Is the adenosine system a new target for SE? It depends. As we have previously shown, life-style choices, including diet, influence the expression levels of ADK in the brain. Thus, a ketogenic diet was shown to reduce ADK expression in the brain in line with seizure suppression (Masino et al., 2011). Other life-style choices, such as exercise, have likewise been shown to enhance adenosine levels in the brain (Dworak et al., 2007). Together, these findings suggest that life-style choices can influence the brain’s excitability and thereby the susceptibility to SE. As a potent anticonvulsant strategy with effectiveness in a model of pharmacoresistant epilepsy (Gouder et al., 2003), adenosine augmentation might be a useful therapeutic strategy to terminate refractory and potentially life threatening SE. Under those conditions, the systemic use of adenosine augmenting agents might be justifiable.

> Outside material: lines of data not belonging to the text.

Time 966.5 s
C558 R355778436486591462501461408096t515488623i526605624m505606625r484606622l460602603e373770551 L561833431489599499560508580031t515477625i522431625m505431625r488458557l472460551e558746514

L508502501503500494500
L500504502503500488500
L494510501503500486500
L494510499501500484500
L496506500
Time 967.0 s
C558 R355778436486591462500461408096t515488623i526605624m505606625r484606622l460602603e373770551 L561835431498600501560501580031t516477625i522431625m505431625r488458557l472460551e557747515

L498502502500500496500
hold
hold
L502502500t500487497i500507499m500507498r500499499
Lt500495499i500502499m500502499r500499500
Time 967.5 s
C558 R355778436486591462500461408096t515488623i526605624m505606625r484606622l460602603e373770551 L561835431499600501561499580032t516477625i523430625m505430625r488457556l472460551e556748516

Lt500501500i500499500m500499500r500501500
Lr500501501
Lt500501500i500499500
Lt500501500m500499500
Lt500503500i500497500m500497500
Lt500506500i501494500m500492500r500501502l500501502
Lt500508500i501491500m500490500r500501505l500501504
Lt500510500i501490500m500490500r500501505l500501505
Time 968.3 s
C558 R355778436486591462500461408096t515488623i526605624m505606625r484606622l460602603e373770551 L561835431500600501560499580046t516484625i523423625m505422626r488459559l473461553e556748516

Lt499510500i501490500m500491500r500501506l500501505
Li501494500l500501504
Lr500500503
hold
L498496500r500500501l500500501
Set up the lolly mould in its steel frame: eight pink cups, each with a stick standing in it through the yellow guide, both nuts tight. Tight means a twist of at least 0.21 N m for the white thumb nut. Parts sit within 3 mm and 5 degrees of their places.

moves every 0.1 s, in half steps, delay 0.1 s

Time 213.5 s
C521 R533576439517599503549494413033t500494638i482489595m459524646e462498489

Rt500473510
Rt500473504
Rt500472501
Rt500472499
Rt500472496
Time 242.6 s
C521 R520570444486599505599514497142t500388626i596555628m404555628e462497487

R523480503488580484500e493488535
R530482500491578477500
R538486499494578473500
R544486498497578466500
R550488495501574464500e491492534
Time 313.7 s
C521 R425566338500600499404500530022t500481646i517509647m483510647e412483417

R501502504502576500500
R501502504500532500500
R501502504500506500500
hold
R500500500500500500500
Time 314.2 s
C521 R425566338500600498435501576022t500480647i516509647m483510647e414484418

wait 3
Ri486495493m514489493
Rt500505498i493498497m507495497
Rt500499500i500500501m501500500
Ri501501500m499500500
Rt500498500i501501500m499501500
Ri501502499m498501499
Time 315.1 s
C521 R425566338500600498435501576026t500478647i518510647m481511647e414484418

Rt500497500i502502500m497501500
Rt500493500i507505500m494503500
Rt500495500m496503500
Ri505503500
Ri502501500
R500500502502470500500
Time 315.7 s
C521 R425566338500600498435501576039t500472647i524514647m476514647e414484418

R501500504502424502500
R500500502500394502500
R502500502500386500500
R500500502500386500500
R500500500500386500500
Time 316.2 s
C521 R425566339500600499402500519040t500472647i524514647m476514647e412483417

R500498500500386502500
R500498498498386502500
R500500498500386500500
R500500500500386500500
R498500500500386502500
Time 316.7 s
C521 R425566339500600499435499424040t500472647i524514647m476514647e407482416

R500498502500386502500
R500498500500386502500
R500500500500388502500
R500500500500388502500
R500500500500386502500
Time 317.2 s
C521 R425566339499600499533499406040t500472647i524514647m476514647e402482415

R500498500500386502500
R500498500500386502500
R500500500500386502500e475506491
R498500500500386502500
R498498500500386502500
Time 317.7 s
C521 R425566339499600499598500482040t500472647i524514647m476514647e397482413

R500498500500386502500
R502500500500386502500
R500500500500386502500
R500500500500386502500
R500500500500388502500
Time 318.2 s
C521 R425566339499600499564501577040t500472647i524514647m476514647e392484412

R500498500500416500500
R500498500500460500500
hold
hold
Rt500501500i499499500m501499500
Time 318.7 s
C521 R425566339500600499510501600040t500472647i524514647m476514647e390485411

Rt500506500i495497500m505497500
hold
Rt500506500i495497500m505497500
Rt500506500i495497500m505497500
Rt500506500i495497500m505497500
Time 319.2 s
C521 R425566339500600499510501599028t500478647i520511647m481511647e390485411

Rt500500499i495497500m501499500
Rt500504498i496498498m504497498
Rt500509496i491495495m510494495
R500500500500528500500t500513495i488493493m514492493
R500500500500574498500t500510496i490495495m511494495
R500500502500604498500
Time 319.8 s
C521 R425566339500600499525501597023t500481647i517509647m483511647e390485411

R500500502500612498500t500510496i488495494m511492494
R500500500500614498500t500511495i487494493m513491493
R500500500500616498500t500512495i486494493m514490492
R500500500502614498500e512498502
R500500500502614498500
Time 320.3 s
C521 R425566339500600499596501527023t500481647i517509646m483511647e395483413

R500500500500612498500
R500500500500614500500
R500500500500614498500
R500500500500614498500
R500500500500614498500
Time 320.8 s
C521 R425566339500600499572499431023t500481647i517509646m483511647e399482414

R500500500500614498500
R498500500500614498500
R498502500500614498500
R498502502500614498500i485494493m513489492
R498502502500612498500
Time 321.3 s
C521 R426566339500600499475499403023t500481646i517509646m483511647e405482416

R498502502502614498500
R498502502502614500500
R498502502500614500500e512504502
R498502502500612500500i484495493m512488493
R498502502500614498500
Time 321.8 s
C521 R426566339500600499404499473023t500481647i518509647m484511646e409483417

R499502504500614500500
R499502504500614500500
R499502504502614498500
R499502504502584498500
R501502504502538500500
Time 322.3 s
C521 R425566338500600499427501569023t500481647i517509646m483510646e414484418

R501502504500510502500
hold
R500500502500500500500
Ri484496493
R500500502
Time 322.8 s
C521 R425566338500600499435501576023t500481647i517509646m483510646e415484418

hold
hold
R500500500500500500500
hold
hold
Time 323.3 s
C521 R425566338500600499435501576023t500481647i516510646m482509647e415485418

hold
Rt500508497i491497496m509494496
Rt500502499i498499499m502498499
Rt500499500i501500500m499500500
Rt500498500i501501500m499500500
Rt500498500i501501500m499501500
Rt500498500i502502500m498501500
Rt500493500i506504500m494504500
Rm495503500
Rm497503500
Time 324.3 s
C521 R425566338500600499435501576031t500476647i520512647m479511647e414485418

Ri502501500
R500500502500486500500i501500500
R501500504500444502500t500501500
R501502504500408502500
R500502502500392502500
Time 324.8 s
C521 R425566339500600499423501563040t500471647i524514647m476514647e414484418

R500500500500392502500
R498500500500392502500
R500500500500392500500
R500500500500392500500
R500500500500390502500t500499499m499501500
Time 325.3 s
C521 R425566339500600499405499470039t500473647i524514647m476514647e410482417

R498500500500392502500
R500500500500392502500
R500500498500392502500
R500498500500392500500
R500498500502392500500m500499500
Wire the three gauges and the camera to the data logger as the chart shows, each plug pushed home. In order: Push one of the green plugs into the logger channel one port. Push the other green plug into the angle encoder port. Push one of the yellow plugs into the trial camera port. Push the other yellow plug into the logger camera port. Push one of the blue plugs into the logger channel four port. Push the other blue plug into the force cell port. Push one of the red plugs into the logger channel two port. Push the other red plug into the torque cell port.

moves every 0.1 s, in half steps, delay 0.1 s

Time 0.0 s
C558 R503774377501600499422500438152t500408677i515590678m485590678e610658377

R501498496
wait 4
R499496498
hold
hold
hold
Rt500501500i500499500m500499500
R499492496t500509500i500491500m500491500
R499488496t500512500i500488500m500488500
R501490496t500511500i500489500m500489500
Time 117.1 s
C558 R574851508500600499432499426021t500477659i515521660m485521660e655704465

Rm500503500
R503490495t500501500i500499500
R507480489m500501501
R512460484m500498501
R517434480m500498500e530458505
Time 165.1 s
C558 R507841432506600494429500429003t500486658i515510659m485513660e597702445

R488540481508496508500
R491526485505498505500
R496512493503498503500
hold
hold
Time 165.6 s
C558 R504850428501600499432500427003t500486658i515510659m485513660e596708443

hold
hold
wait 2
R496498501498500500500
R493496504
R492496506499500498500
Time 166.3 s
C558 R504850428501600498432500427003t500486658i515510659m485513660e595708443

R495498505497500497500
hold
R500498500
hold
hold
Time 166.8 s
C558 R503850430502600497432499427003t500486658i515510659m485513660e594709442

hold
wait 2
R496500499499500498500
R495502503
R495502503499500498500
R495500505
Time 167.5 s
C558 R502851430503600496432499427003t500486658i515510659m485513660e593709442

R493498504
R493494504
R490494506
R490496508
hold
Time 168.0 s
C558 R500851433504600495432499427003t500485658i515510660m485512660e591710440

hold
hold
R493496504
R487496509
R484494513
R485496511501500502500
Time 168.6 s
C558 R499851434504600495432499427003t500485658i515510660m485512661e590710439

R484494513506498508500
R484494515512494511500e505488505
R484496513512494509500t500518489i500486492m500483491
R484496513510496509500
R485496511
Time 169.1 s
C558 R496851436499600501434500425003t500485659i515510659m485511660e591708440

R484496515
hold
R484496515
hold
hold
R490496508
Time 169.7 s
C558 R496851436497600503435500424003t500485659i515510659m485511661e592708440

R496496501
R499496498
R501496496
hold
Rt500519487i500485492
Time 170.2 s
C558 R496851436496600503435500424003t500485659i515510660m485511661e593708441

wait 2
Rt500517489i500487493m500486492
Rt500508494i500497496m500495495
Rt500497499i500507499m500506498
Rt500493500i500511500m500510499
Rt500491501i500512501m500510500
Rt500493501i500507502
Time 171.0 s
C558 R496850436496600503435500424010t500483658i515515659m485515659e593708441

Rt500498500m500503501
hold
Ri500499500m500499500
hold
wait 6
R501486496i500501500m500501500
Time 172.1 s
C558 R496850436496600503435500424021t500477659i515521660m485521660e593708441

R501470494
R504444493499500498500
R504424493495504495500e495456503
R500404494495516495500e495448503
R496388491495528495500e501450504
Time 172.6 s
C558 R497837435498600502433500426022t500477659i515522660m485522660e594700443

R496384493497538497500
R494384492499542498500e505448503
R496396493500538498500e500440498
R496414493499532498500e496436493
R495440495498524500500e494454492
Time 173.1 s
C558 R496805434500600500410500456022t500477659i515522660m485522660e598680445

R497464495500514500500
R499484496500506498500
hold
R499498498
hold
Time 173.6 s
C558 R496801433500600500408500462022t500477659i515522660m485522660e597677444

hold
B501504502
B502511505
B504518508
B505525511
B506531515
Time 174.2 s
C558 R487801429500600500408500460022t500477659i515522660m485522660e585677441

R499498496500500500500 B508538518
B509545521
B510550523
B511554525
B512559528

A second area of therapeutic interest is the prevention of post-SE epileptogenesis. As discussed here epigenetic factors and neurogenesis might be involved and linked to an SE-associated surge in adenosine. The nuclear isoform of ADK might be a potential target to influence epigenetic mechanisms and neurogenesis in future attempts to prevent epileptogenesis. The therapeutic modulation of ADK expression, e.g. by gene therapy (Boison, 2010), might be a useful approach to regulate the tissue concentration of adenosine, but also to regulate epigenetic factors and neurogenesis. More knowledge is needed to decide, which isoform of ADK to target, and in which cell types, and in which direction (up- or downregulation). Eventually, the key for successful antiepileptogenic interventions will lie in regional, cell-type, and compartmental specificity of therapeutic approaches. In summary, the adenosine/ADK system is of therapeutic interest not only for the prevention or termination of SE, but also to influence pathological downstream events triggered by an SE.

Acknowledgments

The author’s work has been funded by grants NS061844 and NS065957 from the National Institutes of Neurological Disorders and Stroke (NINDS), and by contract W81XWH-12-1-0283 from the US Department of the Army.

Footnotes

Disclosure

I have no conflicts of interest to declare.

I confirm that I have read the Journal’s position on issues involved in ethical publication and affirm that this report is consistent with those guidelines.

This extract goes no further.